Deciphering erythroblastic islands in mice and humans during development and stress provides up to $680K per award from NIDDK - National Institute of Diabetes and Digestive and Kidney Diseases. Actual award sizes depend on the scope of your project, available program funds, and the number of applicants, so build a budget that reflects realistic, allowable costs rather than the maximum figure.
When is the Deciphering erythroblastic islands in mice and humans during development and stress deadline?
Applications for Deciphering erythroblastic islands in mice and humans during development and stress are due 2030-01-31 (open). Because deadlines can change, verify the date with the funder, NIDDK - National Institute of Diabetes and Digestive and Kidney Diseases, and give yourself enough time to prepare a complete, competitive application before the close date.
How do you apply for the Deciphering erythroblastic islands in mice and humans during development and stress?
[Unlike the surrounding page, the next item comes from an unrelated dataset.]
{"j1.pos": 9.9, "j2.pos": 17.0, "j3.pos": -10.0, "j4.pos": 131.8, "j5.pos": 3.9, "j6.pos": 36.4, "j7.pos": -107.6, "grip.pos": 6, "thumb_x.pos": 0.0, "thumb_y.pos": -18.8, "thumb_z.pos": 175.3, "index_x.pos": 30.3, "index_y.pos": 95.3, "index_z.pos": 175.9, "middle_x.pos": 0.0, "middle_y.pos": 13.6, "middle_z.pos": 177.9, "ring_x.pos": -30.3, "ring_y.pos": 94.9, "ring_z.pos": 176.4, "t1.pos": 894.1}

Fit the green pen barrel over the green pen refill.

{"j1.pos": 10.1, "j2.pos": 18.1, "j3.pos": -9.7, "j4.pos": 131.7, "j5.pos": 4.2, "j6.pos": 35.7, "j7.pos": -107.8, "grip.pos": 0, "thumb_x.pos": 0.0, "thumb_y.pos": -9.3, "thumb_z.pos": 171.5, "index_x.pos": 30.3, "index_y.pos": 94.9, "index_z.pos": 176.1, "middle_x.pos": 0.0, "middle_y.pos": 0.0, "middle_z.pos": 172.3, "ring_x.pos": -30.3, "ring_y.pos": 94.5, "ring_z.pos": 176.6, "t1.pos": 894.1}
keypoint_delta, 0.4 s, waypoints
To apply for Deciphering erythroblastic islands in mice and humans during development and stress, confirm your eligibility, gather the required documents, and prepare a narrative and budget that address the funder's priorities. FindGrants guides you step by step and can draft each section, then exports a submission-ready application pack for this grant from NIDDK - National Institute of Diabetes and Digestive and Kidney Diseases.